I don't know how I can argue such that also we can establish the case for $\sup_{(J_1,...,J_n)\in\mathscr{E}(I_{k_{1}})\times … \times \mathscr{E}(I_{k_{n}})} \big\{\sum_{v=1}^n|a|_{J_{v}}\big\}$ ?
Please help me and let me know if something is unclear.
Basically its a form of the triangle inequality.
Let $\epsilon>0$. Let $I_\epsilon\subset I$ be a finite index set such that for all $J\subset \mathscr{E}(I_{k_v})$ with $I_{\epsilon}\subseteq J$ we have $|s_{k_v}-a_J|\leq \epsilon$. Then $|s_{k_v}|\leq |a_J|+\epsilon$ follows by inverse triangle inequality. By the triangle inequality, we also have $|a_J|\leq |a|_J$, since the latter is a finite sum. Now this implies $$|s_{k_{v}}|\leq\sup_{J_v\in\mathscr{E}(I_{k_{v}})}\{|a|_{J_{v}}\}+\epsilon.$$ Since $\epsilon>0$ was aribtrary, the inequality $$|s_{k_{v}}|\leq\sup_{J_v\in\mathscr{E}(I_{k_{v}})}\{|a|_{J_{v}}\}.$$ follows.

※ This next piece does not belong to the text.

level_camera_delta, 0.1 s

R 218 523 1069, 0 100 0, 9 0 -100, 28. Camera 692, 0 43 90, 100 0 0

The right-hand side can be rewritten as $$ \sup_{J_1\in \mathscr{E}(I_{k_1})} \sup_{J_2\in\mathscr{E}(I_{k_2})} \cdots \sup_{J_n\in \mathscr{E}(I_{k_n})} \big\{\sum_{v=1}^n|a|_{J_{v}}\big\}. $$ Now both terms contain $n$ supremums. It can be seen that $\sup_{J_1\in \mathscr{E}(I_{k_1})}$ can be exchanged with $\sum$: $$ \sum_{v=1}^n\sup_{J_v\in\mathscr{E}(I_{k_{v}})}\{|a|_{J_{v}}\} = \sup_{J_1\in \mathscr{E}(I_{k_1})} |a|_{J_1} + \sup_{J_2\in \mathscr{E}(I_{k_2})} |a|_{J_2} + \cdots \sup_{J_n\in \mathscr{E}(I_{k_n})} |a|_{J_n} = \sup_{J_1\in \mathscr{E}(I_{k_1})} \left( |a|_{J_1} + \sup_{J_2\in \mathscr{E}(I_{k_2})} |a|_{J_2} + \cdots \sup_{J_n\in \mathscr{E}(I_{k_n})} |a|_{J_n} \right). $$ If you repeat this process for $v=2,\dots n$ you can get the equality that you want.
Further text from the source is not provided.